A creak, and light trickled in.

He struggled through the confusion, the disorientation, until he looked up and saw the open doorway strangely suspended eight feet above the floor. In the feeble light, he made out the zig-zag that cut down through the wall’s faded whitewash, the remnants of a staircase that had been removed to make this cellar a pit.

“He’s awake.”

Ryan recognised Wallace’s southern African accent.

A ladder descended until its feet rested on the floor in front of him. He looked back up to the doorway. Wallace held the Browning pistol, levelled the suppressor at Ryan.

“On your feet.”

Ryan pushed himself up onto his knees.

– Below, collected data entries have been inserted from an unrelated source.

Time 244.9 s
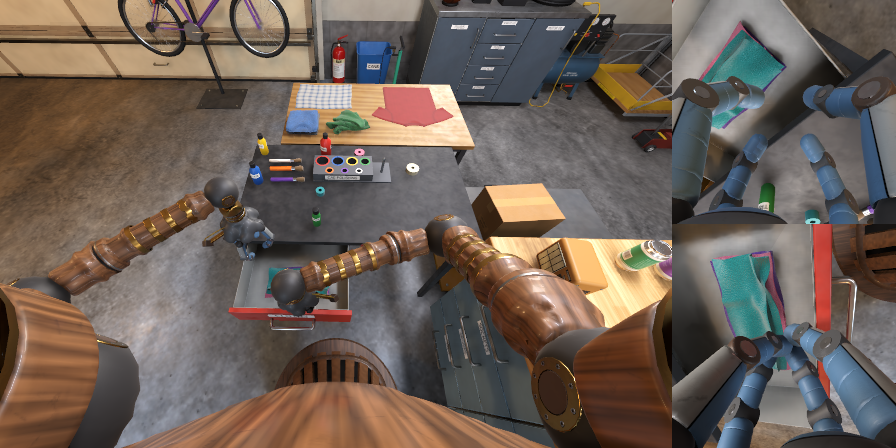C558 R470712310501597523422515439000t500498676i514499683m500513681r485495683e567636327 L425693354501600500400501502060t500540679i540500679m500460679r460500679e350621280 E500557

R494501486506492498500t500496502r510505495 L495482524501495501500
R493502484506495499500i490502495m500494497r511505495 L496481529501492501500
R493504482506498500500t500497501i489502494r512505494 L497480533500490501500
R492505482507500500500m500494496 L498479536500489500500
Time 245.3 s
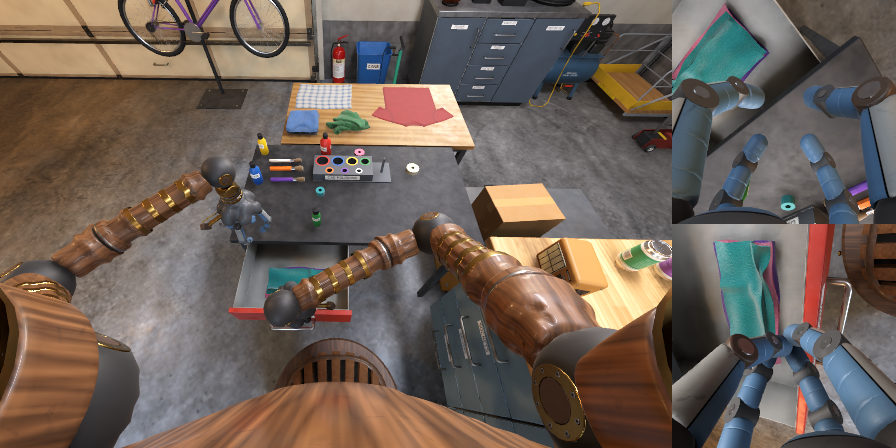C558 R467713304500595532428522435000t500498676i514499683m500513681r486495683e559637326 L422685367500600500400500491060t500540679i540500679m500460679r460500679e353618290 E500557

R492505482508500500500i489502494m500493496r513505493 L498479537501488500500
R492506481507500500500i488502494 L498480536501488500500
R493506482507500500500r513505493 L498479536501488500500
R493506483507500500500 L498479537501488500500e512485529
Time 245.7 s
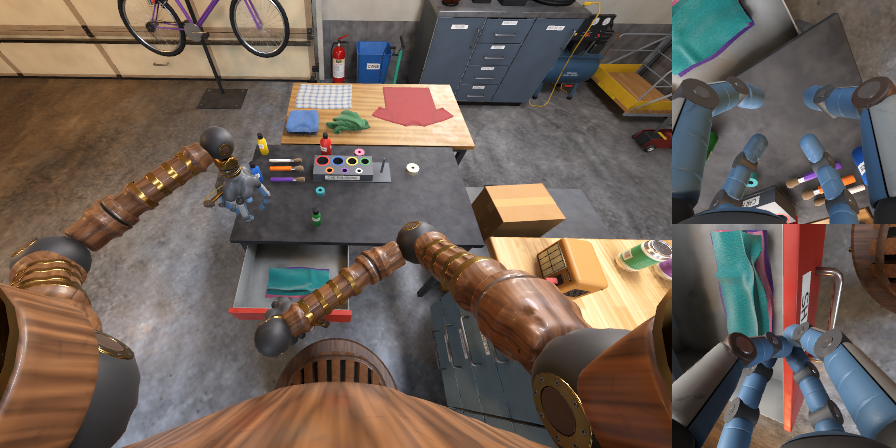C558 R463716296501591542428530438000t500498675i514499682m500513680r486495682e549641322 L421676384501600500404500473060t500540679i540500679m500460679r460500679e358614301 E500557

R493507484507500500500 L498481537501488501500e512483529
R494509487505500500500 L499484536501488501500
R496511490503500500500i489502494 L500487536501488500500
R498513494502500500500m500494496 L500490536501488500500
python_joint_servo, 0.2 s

Nausea rolled up from his belly and through his head. He retched and spat on the floor.

“Up,” Wallace said.

Ryan hauled himself upright, listed to the side, found his balance. He placed his left hand over his genitals, feeling like a child caught in some shameful act.

“Back against the far wall.”

Ryan did as he was told, keeping his eyes on Wallace, until the cold damp brickwork pressed against his shoulders. He coughed and shivered.

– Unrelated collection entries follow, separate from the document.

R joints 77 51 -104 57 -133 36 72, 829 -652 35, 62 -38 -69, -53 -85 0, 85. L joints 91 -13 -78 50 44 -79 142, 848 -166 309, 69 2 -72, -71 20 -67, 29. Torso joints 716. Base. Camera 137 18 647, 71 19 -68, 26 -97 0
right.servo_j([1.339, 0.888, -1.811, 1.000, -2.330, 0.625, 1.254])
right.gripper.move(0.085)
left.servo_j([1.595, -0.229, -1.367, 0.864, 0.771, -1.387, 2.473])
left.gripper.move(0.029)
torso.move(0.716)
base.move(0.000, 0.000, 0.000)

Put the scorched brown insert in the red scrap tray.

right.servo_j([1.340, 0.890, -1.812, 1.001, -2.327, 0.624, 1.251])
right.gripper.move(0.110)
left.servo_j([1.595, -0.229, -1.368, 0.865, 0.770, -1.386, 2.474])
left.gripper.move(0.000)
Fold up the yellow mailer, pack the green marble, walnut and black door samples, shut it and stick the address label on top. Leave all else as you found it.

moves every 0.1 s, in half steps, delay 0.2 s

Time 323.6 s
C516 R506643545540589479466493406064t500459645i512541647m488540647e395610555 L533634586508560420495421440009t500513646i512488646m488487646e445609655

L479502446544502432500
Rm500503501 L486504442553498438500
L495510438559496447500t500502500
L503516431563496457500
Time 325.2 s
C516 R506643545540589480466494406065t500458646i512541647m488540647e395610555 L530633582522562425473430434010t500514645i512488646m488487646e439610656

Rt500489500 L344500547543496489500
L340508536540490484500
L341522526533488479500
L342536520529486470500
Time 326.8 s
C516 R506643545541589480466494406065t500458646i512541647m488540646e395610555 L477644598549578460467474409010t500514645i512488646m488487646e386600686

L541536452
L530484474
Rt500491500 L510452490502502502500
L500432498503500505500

Wallace kept the pistol’s aim on Ryan as he stepped back to allow Carter to pass, turn, and climb down the ladder. The tall man followed, then finally Wallace slipped the Browning into his waistband and joined them in the cellar.

The three men faced Ryan, each staring hard.

Wallace took the pistol in his grip once more, brought it up two-handed, finger on the trigger.

Carter said, “Take one step forward.”

Ryan obeyed.

“Put your hands on your head.”

Ryan breathed what little air the room had left in it. He placed his fingers on his scalp, felt his testicles retreat from the chill.

Wallace smirked. The tall man kept his gaze on Ryan’s face.

“Legs apart,” Carter said.

Ryan shuffled his feet on the packed earth, his stomach already tightening against what he knew was coming.

Carter made him wait for it, the only sound in the room the air ripping in and out of Ryan’s chest. Then Carter took one long stride and swung his boot upwards.

A fleshy slap followed by numbness in Ryan’s groin. The heavy heat came after, the pressure in his bowel, the molten lead in his stomach. His knees folded and he sprawled on the floor. His gut clenched, sending bile into his mouth and nostrils. He coughed it out. A long groan rose from the hot pit of his abdomen and gurgled in his throat.

Carter and the tall man went to work. Not the florid rage of the beatings they had given him before, but precise blows, sharp knuckles and booted toes delivering pain to the most tender parts of Ryan’s body.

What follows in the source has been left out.